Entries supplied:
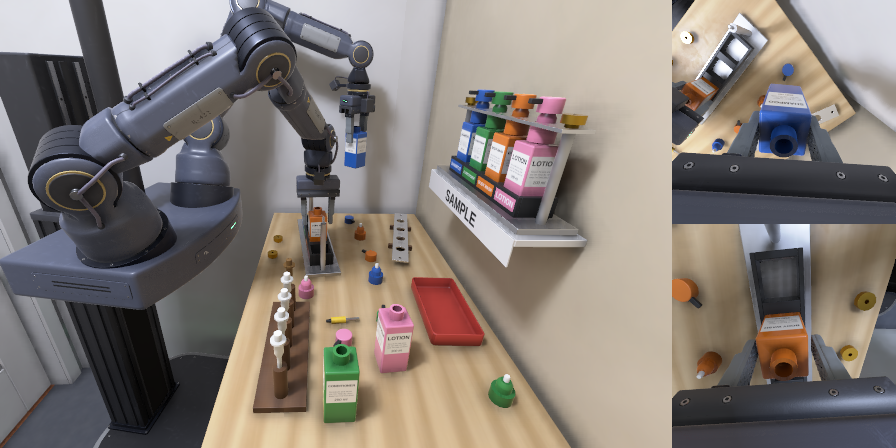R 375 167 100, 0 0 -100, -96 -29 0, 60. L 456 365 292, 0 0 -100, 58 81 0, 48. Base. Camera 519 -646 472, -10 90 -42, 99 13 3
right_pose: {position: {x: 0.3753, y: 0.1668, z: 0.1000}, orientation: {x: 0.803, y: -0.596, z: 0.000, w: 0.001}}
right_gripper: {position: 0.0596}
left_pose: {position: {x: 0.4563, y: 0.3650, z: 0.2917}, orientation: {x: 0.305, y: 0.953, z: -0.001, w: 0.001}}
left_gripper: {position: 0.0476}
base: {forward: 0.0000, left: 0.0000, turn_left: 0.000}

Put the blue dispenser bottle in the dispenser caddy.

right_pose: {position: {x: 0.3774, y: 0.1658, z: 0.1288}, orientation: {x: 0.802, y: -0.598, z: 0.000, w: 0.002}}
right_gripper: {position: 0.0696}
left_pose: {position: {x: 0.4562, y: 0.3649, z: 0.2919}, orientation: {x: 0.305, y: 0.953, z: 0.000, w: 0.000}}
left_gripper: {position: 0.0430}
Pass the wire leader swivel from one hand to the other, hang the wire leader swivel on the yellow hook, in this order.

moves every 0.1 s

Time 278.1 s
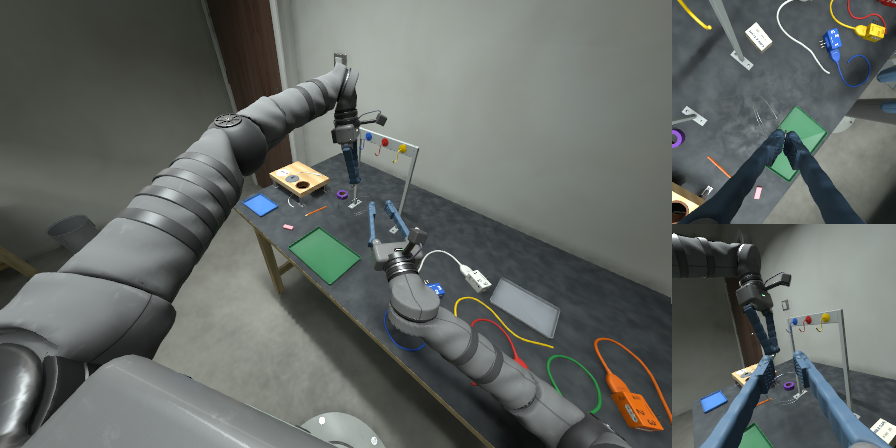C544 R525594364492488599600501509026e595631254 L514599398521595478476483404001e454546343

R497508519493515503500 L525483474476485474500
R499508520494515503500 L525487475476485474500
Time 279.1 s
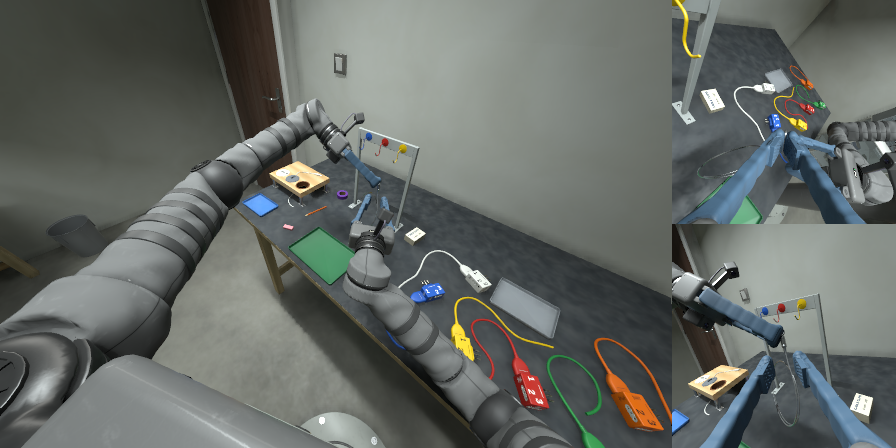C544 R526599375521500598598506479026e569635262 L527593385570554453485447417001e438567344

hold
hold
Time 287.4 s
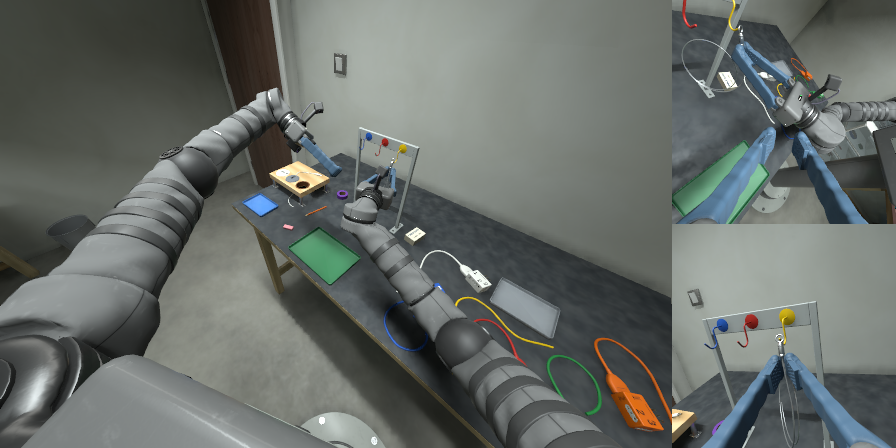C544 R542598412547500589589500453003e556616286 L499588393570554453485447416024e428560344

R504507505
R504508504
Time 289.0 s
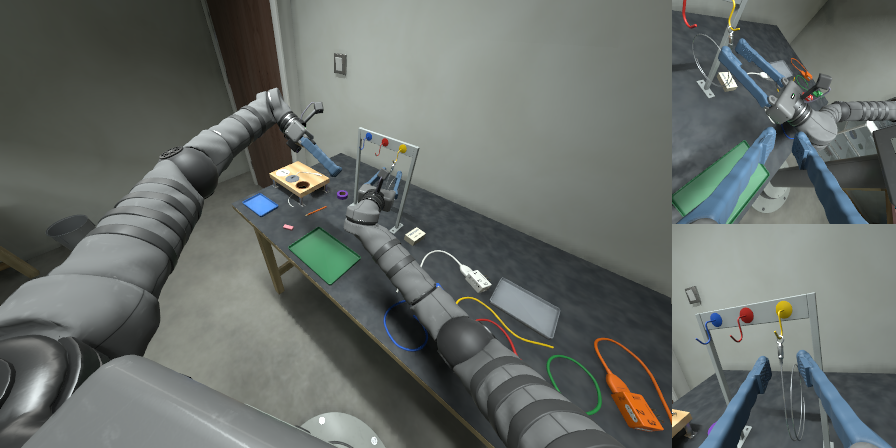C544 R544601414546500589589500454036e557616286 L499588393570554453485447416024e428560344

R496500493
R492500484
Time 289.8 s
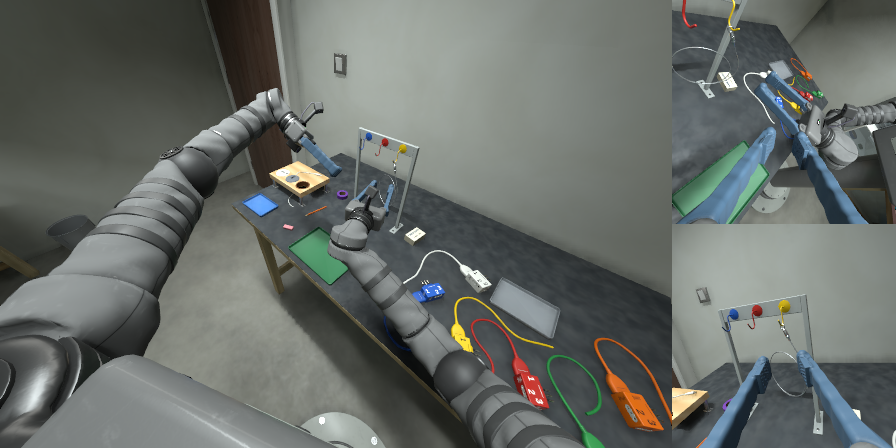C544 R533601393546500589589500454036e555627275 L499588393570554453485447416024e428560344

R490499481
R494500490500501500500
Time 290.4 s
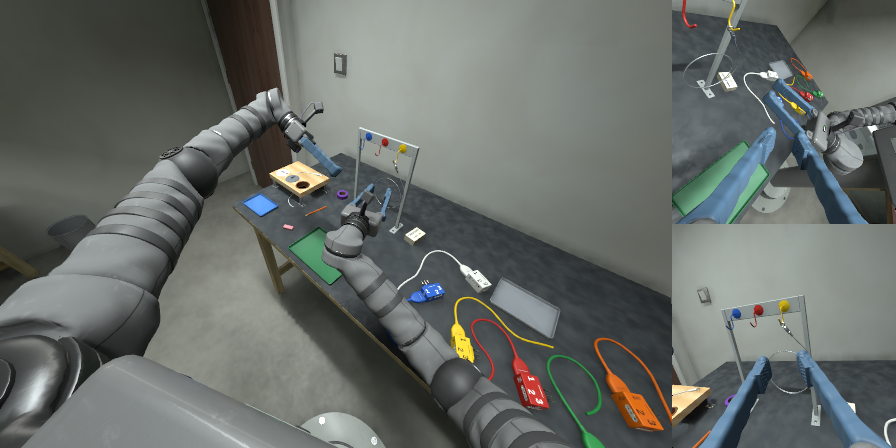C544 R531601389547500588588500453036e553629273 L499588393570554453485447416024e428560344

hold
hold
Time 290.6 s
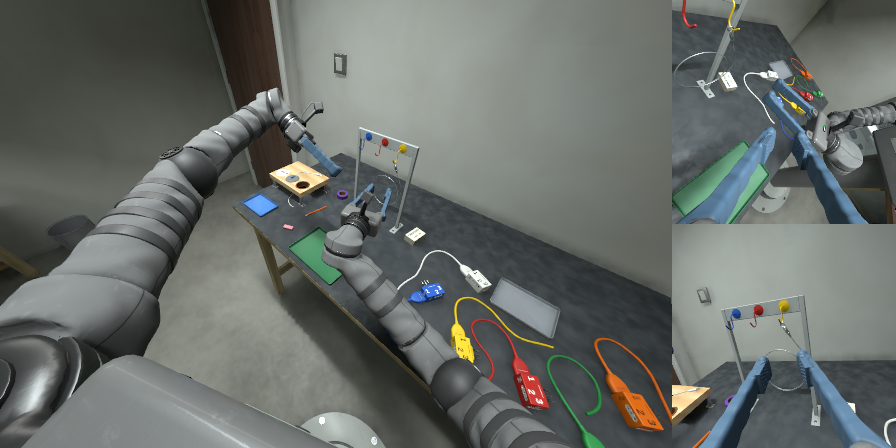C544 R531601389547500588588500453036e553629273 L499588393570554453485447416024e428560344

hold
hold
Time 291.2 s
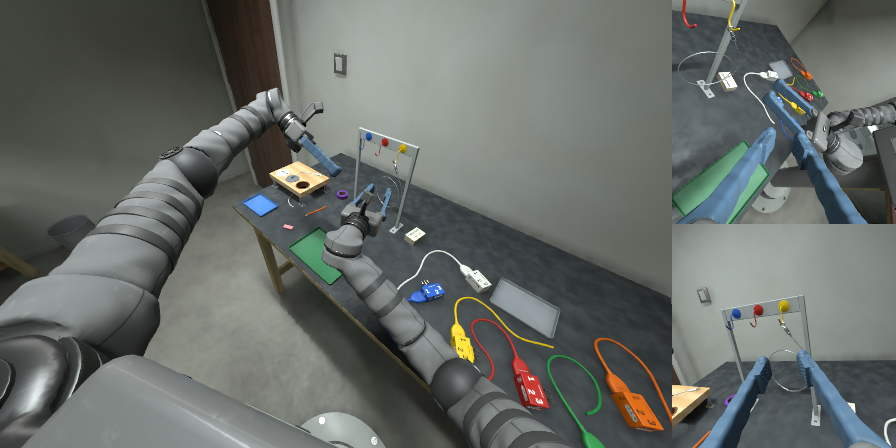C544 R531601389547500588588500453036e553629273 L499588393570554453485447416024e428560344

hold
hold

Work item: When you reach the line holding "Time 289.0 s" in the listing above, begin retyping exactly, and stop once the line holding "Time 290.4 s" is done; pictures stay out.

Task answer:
Time 289.0 s
C544 R544601414546500589589500454036e557616286 L499588393570554453485447416024e428560344

R496500493
R492500484
Time 289.8 s
C544 R533601393546500589589500454036e555627275 L499588393570554453485447416024e428560344

R490499481
R494500490500501500500
Time 290.4 s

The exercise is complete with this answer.